Either path would make him no better than Kippin.
Kill me first:
his thought, this time.

No human had ever spoken to him the way she did.

What if Alyea was right, and he
could
overcome what he’d always considered instinct? What if he had a
choice?

She wasn’t
afraid
of him. She saw his nature with clear eyes; she accepted it. Hadn’t he just been thinking of giving her some extended time, with kinder intentions than his gift to Kippin?

He drew in a long breath, another. “Are you sure you want to do this, Alyea?” he said, more hoarsely than he’d intended.

She brought her chin down and gave him an unblinking, flat stare.

He shut his eyes, just for a moment, then looked to Evkit and nodded once.

The shaska drums began again, ponderous echoes; the
itibi,
the
va.
Where the initial sound had been slow and meditative, now it held a definite pattern, a sense of slowly quickening, rolling motion.

The athain knelt and began a low, droning chant. The hair on Deiq’s arms prickled, stiff and cold. He breathed in tendrils of sage smoke and forced himself to a distant sense of calm.

The two castrate children—impossible to gauge their age: somewhere above normal puberty, at a guess—lifted the lid of the chest. Inside, among other things, lay a mass of silvery chains, links no wider around than his thickest finger.

Please, gods, if you exist after all—
but they
didn’t,
he’d watched the damn humans develop their religions, it was all fantasy and wishes. He abandoned the rest of the half-formed prayer with a sigh, wondering if Alyea were bothering. Probably not. Judging by the clarity and steadiness of her gaze, she’d locked herself into some insane human mindset that saw this entire situation as rational.

If we get out of this alive, I’m going to kill you with my own hands,
he thought, and grinned without real humor at the ironic foolishness of that.

The castrates filled two fist-sized stone cups with something colorless out of a leather bag: not water. As they brought it closer, Deiq’s nostrils flared at the sharp vapors coming from the cup. Some form of teyanain mountain lightning, with—something—he couldn’t place it.

He closed his hand around the cup, wishing they’d given him a lake of the stuff.
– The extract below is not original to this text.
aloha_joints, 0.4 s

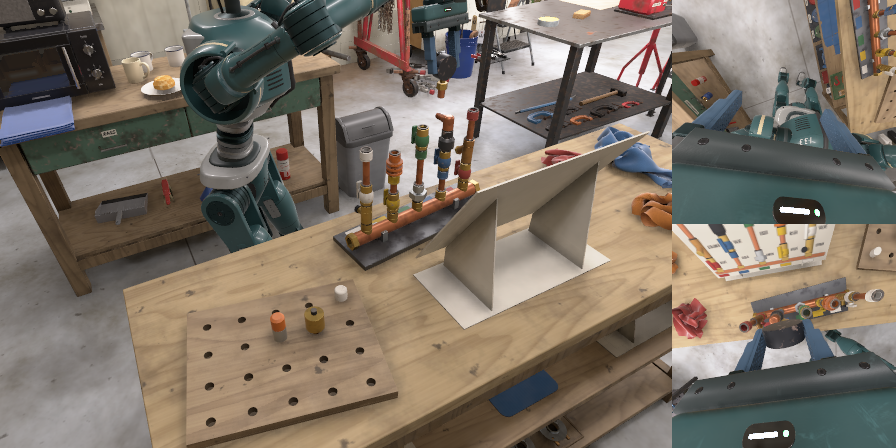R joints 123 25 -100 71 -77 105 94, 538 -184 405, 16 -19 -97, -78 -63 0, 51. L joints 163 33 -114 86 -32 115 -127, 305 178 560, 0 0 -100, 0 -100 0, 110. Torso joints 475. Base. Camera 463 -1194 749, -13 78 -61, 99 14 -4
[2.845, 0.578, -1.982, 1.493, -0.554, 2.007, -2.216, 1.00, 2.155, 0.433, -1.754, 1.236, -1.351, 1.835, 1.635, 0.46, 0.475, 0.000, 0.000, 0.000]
“This is commitment aloud,” Evkit said. “Ceremonial. Touch cups, bow, say intentions, drink all at once. The woman go first. Ha’inn, you drink if you accept her intention, then say yours; she drink if she accept yours.”

That, at least, was tradition as Deiq understood it.

Stone clicked against stone, Alyea’s hand steady. They bowed, matching their movements exactly; Deiq smiled a little as he straightened, amused over that. Had he been copying her movement, or she him? It didn’t really matter—and yet it did, to a distant, already aggrieved part of his mind.

Alyea said, very steadily, “I intend to give as I am given, support as I am supported, serve as I am served, by your side in all ways, through the rest of my life, however long that may be.”